6. Bryson vs. Brooks took another spicy turn last week. After DeChambeau was taunted by Memorial fans with cries of “Brooksy,” Koepka threw more gas on the fire by releasing a video in which he promised to send beer to any fans who had been ejected. When asked whether all the attention on Bryson and Brooks is good for golf, DeChambeau said, in part, “I’m happy that there’s more conversations about me because of the PIP fund” — aka the Tour’s Player Impact Program, which rewards players for generating engagement on social media. How much of the Bryson-Brooks rivalry do you suspect is being driven by the promise of a payday?

Bamberger: None of it. Because we’re the ones driving it, and we’re not getting paid. We’re paying, if anything. Who do you think ultimately banks that PIP fund, those endorsement deals and all the rest? Not Brooksy! Not Bri-Bri! We do.

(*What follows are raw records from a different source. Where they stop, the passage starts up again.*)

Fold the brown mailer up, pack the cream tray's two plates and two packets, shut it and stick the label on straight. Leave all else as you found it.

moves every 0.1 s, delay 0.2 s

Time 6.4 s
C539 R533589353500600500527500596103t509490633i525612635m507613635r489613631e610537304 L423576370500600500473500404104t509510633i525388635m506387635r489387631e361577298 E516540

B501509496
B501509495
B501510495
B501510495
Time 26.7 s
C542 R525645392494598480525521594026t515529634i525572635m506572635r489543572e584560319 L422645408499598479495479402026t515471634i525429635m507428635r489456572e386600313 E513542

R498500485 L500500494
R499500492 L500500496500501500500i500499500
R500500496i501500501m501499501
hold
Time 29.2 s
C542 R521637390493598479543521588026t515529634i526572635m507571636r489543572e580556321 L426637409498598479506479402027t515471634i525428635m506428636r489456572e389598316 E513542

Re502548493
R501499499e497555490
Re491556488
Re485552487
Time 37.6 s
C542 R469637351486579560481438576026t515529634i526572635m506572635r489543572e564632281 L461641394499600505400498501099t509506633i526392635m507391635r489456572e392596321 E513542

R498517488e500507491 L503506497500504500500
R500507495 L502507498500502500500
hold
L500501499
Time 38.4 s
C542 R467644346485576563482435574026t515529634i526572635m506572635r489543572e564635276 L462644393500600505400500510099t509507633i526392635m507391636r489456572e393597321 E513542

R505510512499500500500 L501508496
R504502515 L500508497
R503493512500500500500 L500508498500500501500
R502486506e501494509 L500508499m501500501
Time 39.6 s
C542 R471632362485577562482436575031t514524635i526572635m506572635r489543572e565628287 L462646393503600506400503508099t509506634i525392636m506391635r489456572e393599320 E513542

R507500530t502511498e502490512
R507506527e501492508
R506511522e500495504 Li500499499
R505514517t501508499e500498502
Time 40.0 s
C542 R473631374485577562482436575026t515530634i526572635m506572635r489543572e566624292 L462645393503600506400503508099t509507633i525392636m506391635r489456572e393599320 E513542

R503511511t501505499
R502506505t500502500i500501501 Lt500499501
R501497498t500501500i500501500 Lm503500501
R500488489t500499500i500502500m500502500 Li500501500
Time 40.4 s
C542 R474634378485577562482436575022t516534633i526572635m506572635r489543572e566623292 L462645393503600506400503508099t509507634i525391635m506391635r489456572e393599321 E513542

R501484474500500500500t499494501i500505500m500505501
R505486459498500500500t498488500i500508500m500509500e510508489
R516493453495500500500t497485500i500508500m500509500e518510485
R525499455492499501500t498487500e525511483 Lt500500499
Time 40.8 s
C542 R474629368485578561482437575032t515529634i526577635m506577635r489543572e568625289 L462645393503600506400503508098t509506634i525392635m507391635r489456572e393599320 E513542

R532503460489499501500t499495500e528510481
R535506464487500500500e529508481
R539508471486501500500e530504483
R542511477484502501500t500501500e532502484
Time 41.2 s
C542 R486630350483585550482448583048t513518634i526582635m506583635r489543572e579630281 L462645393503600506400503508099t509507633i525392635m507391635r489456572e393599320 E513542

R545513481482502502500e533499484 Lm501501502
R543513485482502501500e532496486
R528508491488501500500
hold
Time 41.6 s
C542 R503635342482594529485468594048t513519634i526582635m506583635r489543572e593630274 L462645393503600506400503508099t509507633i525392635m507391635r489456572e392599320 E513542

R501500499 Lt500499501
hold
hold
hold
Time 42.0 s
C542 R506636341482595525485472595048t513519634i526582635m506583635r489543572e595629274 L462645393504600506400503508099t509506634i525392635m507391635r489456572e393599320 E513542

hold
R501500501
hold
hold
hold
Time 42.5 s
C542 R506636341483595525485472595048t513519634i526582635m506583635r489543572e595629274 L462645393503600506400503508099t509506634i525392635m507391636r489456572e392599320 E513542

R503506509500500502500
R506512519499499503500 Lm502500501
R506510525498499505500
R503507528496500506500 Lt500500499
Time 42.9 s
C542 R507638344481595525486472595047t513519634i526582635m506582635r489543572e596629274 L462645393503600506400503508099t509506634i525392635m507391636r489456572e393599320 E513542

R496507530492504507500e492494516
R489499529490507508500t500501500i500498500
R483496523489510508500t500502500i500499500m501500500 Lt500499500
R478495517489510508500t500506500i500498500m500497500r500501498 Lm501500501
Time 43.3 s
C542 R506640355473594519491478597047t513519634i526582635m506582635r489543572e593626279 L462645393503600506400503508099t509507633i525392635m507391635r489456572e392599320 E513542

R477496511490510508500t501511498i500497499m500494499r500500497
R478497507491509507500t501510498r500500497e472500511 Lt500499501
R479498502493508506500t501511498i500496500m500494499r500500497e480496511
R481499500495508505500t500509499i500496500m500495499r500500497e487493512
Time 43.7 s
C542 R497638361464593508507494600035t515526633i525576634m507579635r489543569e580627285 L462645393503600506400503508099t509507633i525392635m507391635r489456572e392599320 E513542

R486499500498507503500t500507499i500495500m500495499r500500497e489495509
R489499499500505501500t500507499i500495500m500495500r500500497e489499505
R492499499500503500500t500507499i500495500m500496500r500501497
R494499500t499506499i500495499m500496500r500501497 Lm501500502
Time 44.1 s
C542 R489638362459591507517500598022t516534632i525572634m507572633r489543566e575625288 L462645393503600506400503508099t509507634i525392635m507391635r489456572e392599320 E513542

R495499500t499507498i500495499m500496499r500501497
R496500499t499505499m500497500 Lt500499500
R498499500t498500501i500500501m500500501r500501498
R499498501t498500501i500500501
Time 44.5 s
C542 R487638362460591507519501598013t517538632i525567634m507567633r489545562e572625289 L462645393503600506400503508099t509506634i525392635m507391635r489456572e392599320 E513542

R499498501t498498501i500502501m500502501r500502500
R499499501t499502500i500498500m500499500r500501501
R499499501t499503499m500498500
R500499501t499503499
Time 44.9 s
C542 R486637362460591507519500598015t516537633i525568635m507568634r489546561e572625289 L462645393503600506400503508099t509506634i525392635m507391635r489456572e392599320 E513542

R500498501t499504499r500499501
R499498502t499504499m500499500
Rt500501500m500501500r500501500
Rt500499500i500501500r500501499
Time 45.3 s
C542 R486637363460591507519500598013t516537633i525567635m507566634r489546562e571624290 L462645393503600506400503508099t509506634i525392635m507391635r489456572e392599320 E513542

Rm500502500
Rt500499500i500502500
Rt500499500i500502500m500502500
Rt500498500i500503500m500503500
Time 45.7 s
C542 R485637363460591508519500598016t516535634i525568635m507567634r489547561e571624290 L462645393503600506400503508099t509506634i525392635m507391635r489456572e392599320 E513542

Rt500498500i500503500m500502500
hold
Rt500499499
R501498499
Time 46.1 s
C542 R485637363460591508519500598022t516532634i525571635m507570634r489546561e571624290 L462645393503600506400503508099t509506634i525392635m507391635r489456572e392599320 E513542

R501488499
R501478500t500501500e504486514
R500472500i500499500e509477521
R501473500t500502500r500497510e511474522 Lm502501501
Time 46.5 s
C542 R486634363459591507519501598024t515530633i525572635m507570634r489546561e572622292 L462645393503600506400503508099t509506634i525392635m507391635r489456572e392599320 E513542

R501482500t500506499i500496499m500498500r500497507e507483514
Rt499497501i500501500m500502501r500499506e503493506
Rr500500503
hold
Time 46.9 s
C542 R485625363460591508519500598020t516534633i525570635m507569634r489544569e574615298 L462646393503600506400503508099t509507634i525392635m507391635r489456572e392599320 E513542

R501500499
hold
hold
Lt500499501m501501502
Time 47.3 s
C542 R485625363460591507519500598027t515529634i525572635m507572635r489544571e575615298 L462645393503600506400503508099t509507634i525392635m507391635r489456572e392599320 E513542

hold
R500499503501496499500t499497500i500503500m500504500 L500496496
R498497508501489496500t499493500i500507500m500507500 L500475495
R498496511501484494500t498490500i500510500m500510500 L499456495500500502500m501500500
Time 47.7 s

Zak: I think Koepka seems to be acting differently since the PIP was made public … but we all forget that the PIP has been known to players for much longer. So why now? I think the answer is that he genuinely does not like Bryson, for reasons Bryson shouldn’t necessarily have to answer for. The way he discusses his shots, the way he discusses his game, the sound his cleats make on pavement. Is BDC the most likable dude on Tour? Nope. Is Brooks? Nope. I’m ready for them to put this to bed.

Colgan: This is a delightfully cynical question. I actually don’t think it’s being driven by a payday — at least not anymore. Bryson was clearly bothered by the taunting he received at Muirfield, and Brooks clearly loved it. Brooks genuinely didn’t love Bryson to begin with. Maybe he’s playing it up a bit for the PIP of it all, but I’m holding out hope my man Jim Herman is going to pull up the rear in those rankings, anyway.

Bastable: It all feels a bit silly and frivolous at this point. When you’re integrating sponsor activations into your smack-talk, it’s probably time to step back and cool the jets.

Dethier: Brooks is after something far more valuable than money: Clout. Clout has no true dollar value. Except when it does.

Which is worse?  Bryson gloating about his Meltdown Messages or Brooks egging on spectators to heckle another player?  It reminds of far too strongly of Henry Kissinger's famous quote about the Iraq-Iran war....  It just makes both seem extremely unpleasant and, more than anything, that they are deserving of each other.  

One would assume that the Tour might have an objection to Brooksie offering to liquor up already drunk spectators, but the Tour refuses to disclose its disciplinary actions under the impression that we'll buy their BS that these guys are all gentlemen.  After all, who ya gonna believe?  Kubla Jay or your lying eyes?

I shall leave you here, gentle reader, and circle back to cover anything we missed tomorrow.